In the intimate two-person musical The Last Five Years, you know how the story ends before it even begins. Cathy sits alone onstage and sings "Still Hurting" about the end of her marriage. Instead of lingering on Cathy's emotional state in the present, the show jumps to the beginning of the relationship as Jamie declares his love for "Shiksa Goddess" Cathy after their first meeting.
Suspense is created immediately as we don't know when the two characters will finally interact in a meaningful way with each other onstage. If she's going backward in time and he's going forward, they're bound to intersect on the same moment. What will it be? The characters can interact onstage, but the songs are all solo until their memories line up at the same time in the same place.
The draw of The Last Five Years has always been the stunning music. Writer/composer Jason Robert Brown crafted a series of 13 songs that create evocative and relatable images. You might never have done summer stock theater in Ohio, but you've probably had a disappointing job before. You may have never landed a book deal, but you've probably had good news after falling in love. Brown creates a strong sense of believability through the score that turns the semi-autobiographical tale into something far more universal.
The Last Five Years is not a perfect show. It is incredibly difficult to stage. The focus on the individual characters in their individual moments at the expense of interaction demands two phenomenal actors and a keen eye for stagecraft to pull off. The two leads are terribly flawed characters, making it harder and harder to root for a happy ending whether it's in the past or the present. It's also a slight show, an experiment in form over function. The most beautiful music in the world cannot cover for a light narrative. Just ask the cast, crew, creative team, and producers of The Grass Harp on Broadway about that.
And yet, if you allow yourself to be swayed by the unusual conceit for suspense, seeing The Last Five Years live and in person can be a thrilling experience. There is something beautiful and mesmerizing about this score performed by just the right cast. The honesty of the emotions can cover for a whole lot of flaws with something this beautiful.
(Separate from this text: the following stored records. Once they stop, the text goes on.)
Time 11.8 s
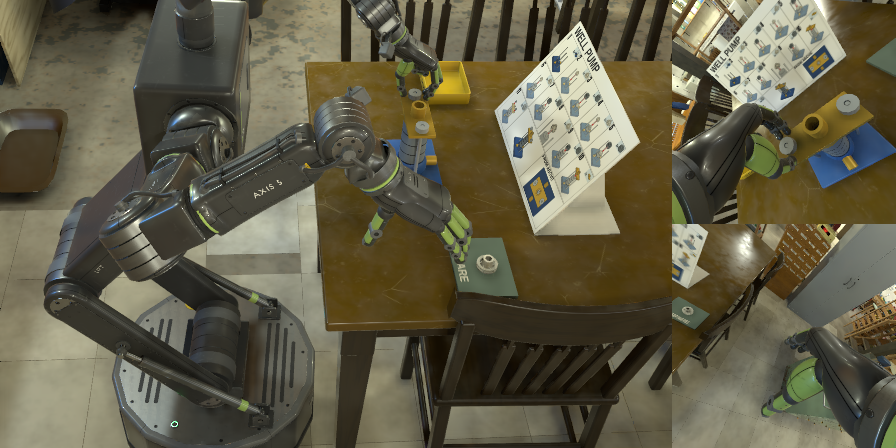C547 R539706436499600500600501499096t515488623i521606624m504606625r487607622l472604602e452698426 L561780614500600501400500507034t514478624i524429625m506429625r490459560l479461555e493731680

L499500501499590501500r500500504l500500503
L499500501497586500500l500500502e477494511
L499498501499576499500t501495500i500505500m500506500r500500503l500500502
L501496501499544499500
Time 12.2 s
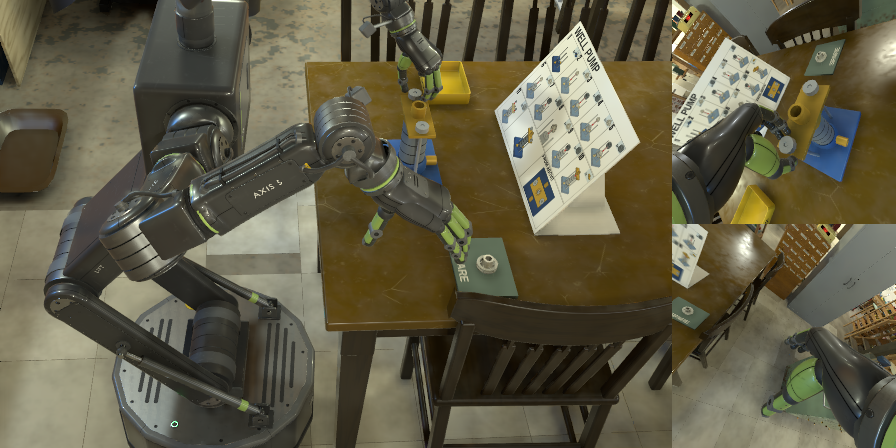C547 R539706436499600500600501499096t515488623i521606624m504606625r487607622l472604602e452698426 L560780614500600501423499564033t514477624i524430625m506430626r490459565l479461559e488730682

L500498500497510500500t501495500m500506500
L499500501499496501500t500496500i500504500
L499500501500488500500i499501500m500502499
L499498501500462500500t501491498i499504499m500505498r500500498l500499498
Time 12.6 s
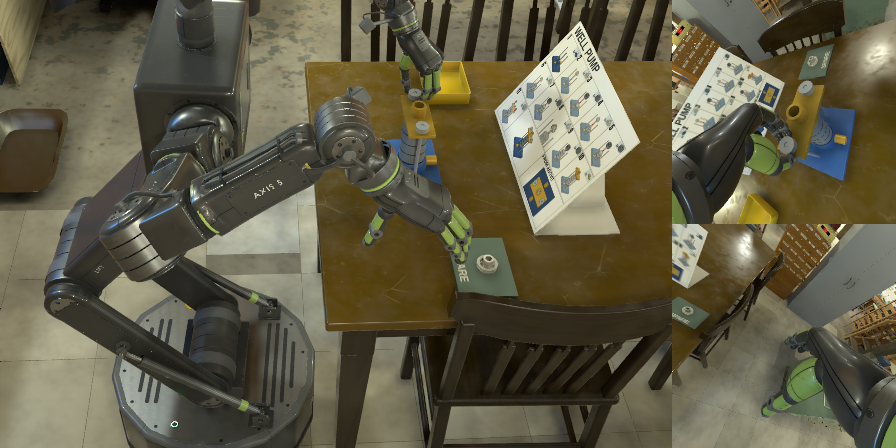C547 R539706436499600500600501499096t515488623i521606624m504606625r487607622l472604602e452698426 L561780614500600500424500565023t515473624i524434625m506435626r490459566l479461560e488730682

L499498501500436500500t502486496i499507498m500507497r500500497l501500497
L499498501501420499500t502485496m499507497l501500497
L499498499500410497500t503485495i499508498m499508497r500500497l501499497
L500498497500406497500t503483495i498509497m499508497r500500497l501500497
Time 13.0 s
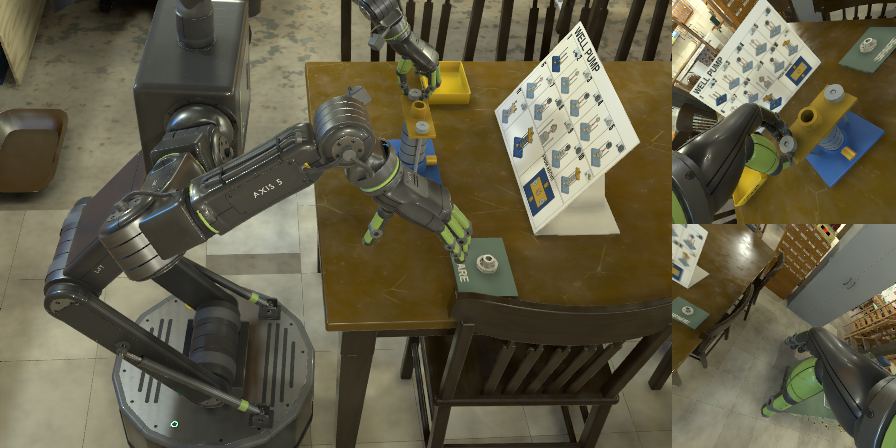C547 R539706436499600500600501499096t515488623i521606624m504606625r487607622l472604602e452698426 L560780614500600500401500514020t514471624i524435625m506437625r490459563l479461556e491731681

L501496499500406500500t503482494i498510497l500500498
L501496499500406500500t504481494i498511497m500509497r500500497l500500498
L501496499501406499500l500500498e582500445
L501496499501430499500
The show will never appeal to everyone and critics will never be kind to it. The Off-Broadway revival happening right now confirms it. I fear for the inevitable critical drubbing of the feature film adaptation starring Anna Kendrick and Jeremy Jordan because the screenplay calls for all of the songs to be sung just as they are onstage: alone and isolated from the relationship even if the other person is in the scene. It's the greatest strength and the greatest flaw of a show that hinges on not knowing when the two characters will finally meet in song.